Ce qui surprend en revanche à l’écoute de sa récente Elisabetta (Don Carlo à Milan) et de cette Adriana Lecouvreur spécialement reprise pour elle sur la scène de l’Opéra Bastille après l’annulation des représentations prévues en 2019, c’est l’étrange évolution que subit sa voix. Le timbre de Netrebko a perdu en vaillance, en luminosité, en projection, l’aigu – certes il y en a peu dans cet opéra de Cilea – est sensiblement plus contraint, au profit d’une organe démesurément large et ouvert dans le medium et plus encore dans le bas medium et le grave, qui se confond avec celui d’une mezzo voire d’un contralto. Jusque là la gestion de cette mutation vocale était audible et semblait maîtrisée ; aujourd’hui la soprano peine à contrôler cet alourdissement et ce grossissement du registre qui la font sœur vocale de la Principessa di Bouillon, ce qui déséquilibre la répartition des rôles et les rapports de force entre les personnages voulu par Cilea.
© Sébastien Mathé - OnP
L’entrée d’Adriana, sa confrontation avec sa rivale et la mort de l’héroïne, théâtrale en diable, où le parlé-chanté doit se faire subtil, en prend ainsi un coup, la cantatrice offrant au public une voix plus proche de celle d’Erda que d’Adriana. Sans que l’on sache trop comment, Netrebko parvient toutefois (mais au prix d’harmoniques douteuses) à alléger cette masse là où la ligne mélodique demande à s’étirer et à s’amenuiser sur les fameux aigus filés qui ont fait le succès de l’œuvre. Mais avec un tel instrument elle passe à côté du personnage, de ses colères, de ses douleurs comme de sa passion qui demeurent uniformément tièdes sans qu’à aucun moment l’artiste ne réponde aux exigences d’un rôle taillé sur mesure pour des chanteuses aux moyens peut-être plus modestes, mais bien plus aptes à traduire les éclats d’une tragédienne.

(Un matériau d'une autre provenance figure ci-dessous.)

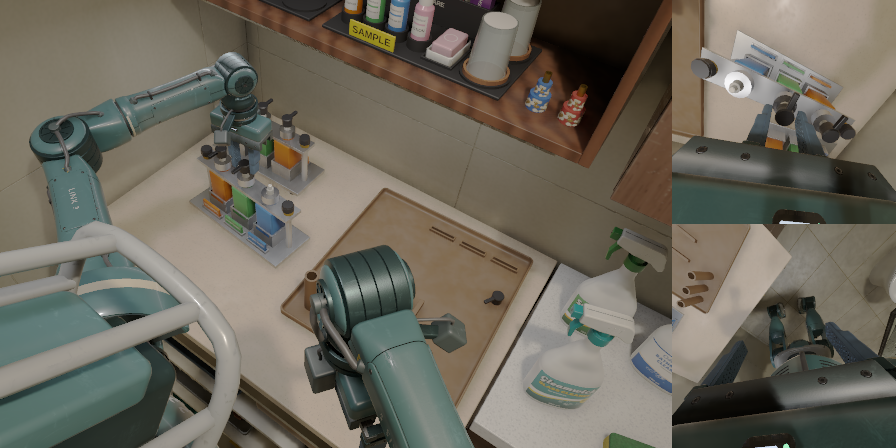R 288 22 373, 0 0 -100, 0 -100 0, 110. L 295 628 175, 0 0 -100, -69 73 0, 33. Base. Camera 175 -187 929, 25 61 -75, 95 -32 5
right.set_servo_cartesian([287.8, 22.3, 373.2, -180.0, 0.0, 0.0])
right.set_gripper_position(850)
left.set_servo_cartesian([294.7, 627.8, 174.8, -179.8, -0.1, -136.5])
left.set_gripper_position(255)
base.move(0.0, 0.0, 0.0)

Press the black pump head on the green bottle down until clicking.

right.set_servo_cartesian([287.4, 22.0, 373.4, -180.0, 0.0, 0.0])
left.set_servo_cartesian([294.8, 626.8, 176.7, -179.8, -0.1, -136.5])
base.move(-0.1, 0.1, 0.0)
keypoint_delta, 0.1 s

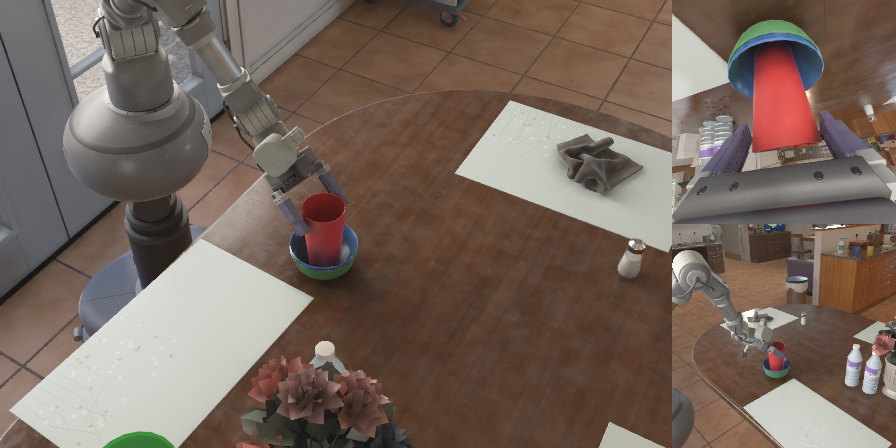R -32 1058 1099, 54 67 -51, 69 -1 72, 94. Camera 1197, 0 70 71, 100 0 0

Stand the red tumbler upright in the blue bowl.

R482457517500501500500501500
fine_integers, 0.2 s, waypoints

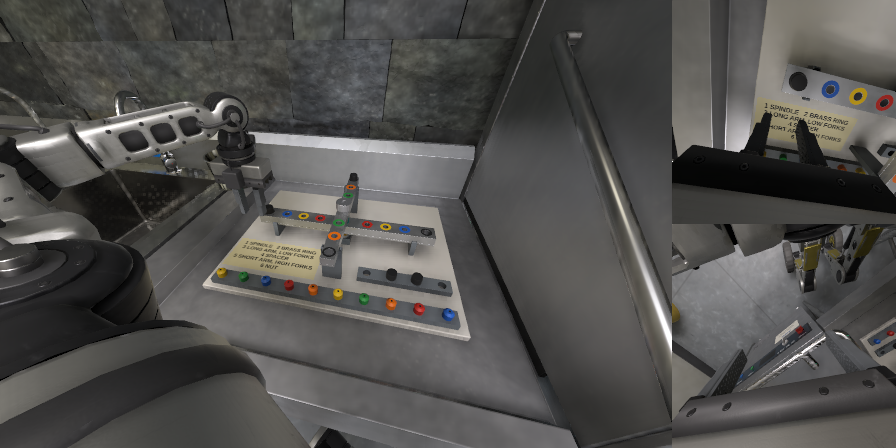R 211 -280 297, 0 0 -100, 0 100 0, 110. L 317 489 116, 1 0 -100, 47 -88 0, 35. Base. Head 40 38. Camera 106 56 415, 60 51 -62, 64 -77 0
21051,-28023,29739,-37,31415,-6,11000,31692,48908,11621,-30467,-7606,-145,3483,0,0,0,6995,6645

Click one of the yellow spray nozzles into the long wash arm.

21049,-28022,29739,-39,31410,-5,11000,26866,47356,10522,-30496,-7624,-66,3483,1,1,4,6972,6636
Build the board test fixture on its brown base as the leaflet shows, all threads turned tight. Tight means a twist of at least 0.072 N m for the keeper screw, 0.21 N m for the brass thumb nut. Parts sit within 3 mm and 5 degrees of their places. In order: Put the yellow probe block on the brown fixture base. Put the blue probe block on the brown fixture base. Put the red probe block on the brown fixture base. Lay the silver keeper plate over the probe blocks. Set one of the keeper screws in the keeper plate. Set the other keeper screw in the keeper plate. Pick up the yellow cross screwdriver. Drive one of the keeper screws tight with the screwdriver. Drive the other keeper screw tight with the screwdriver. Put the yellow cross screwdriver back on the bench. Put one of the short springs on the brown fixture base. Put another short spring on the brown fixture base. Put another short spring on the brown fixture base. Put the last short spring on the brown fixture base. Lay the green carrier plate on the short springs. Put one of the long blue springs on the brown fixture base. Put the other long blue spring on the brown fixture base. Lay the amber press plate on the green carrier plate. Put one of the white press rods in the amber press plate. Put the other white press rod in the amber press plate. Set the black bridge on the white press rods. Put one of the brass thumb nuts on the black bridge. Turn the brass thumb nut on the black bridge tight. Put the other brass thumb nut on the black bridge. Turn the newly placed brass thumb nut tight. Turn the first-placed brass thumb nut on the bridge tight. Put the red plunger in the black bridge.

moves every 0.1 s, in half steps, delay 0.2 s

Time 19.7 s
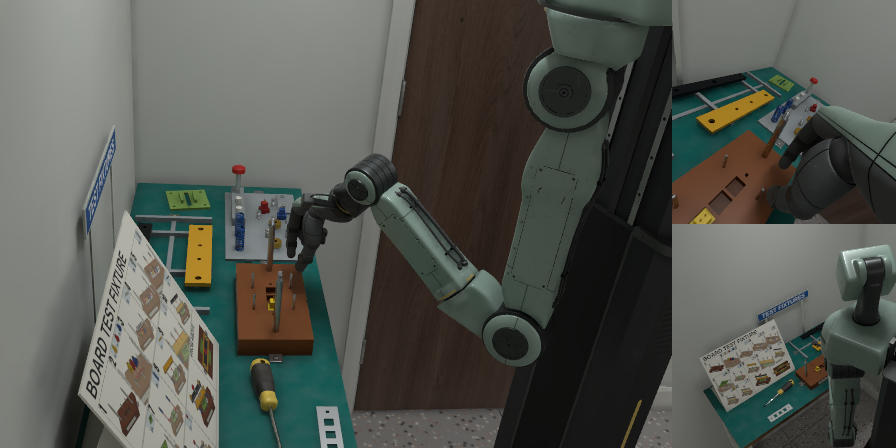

Dans ce spectacle – signé David McVicar – aux décors opulents mais sans réelle surprise scénique Anna Netrebko malgré un tonnerre d’applaudissements aux saluts, propose un service minimum – au moins Svetla Vassileva proposait-elle un portrait défendu avec une autre conviction en 2015, sans parler d’Angela Gheorghiu diva jusqu’au bout des ongles – qui rend plus précieux encore le souvenir laissé avant elle sur ce même plateau par Mirella Freni en 1993 dans la mise en scène de Jean-Luc Boutté.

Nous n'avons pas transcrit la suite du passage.